Michelle Chan [00:08:42]: And so I mentioned in the past on some things that I've seen users working on is playing around with the prompt and output and pauses and everything so that it sounds more natural when you're using text to speech. So lastly, just going to mention that we are launching a new text to speech product called Aura. You can check out this aura preview announcement. I can share the link with the team to share it out that we're targeting low latency under 250 milliseconds conversational voice and a comparable cost as well. So if you're interested in a preview, feel free to email me. But yeah, thank you.
Adam Becker [00:09:27]: Nice. Michelle, I hadn't quite thought about just how complex, how difficult a task it is to do mean and to do it mean. It sounds like there's just a vast jungle of complexity there. So thank you for walking us through at least some of it. There's a couple of questions here from the audience. I'll just go through them very quickly. To know when a human stops talking, can't you just use like a problem? Isn't it a probabilistic task for an LLM, isn't that sufficient to figure that out? What makes that task difficult?
Michelle Chan [00:10:03]: So I think it's to do with an appropriate, like, let's say a user is talking. And it also isn't just an LLM task. It depends on the user's tone. So let's say you're detecting if a human saying and then thinking, or it's a little bit like it wants to continue. It's not only a text problem. Yeah.
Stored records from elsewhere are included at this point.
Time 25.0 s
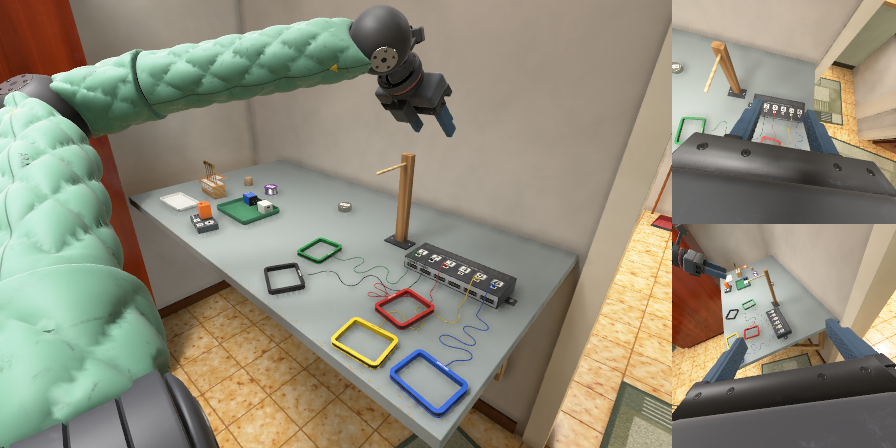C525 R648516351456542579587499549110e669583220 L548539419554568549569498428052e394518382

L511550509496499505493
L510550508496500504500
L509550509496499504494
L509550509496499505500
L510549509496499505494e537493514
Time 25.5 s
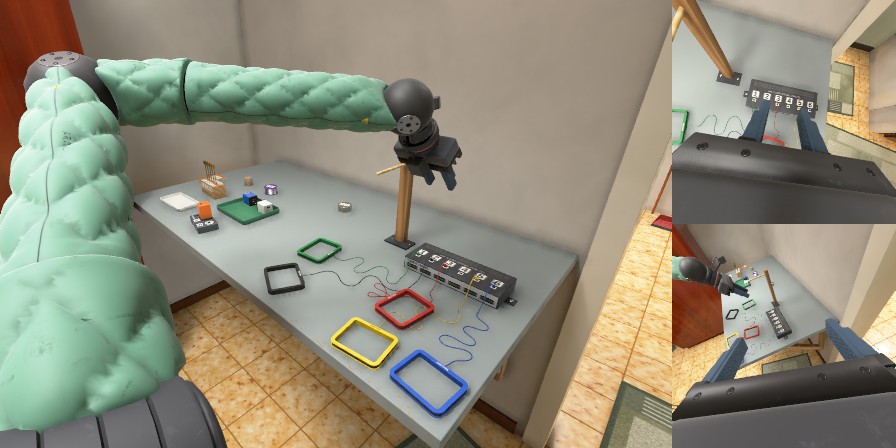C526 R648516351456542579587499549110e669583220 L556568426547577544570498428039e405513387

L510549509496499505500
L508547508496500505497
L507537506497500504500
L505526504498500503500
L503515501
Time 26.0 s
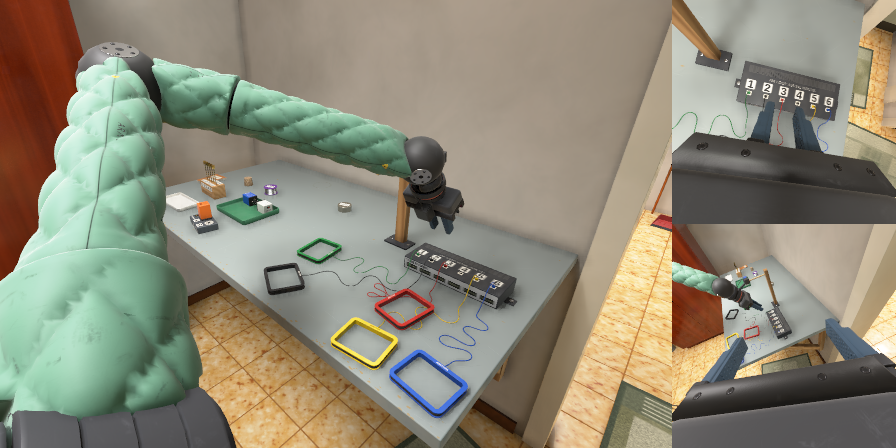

Adam Becker [00:10:32]: One more thing here. How about slang? Is there a way to incorporate slang into this? Do you have different. How do you teach the LLM or the agent here to be speaking at a more colloquial language? On one hand, you already said that the text that, let's say like traditional llms are producing, it's not like spoken word, right? So you have to chunk it. You have to ask it to be much more specific in how it structures its output. Are there other things you can do to just change the actual words that are used?
Michelle Chan [00:11:10]: Yes, you can change the words that are used, but I think the technology is still developing on. Okay, based on an LLM output, how can you actually turn this conversational? There are prompts that you can do, but it also can start from for slangs. It sounds real when it's in the accent together with a slang. And so there's a lot that also from the data set side of things that you can work on as well.
Adam Becker [00:11:39]: Awesome, Michelle, thank you very much. Drop us the link, stay in the chat, please, and keep up the good work. Thanks for coming.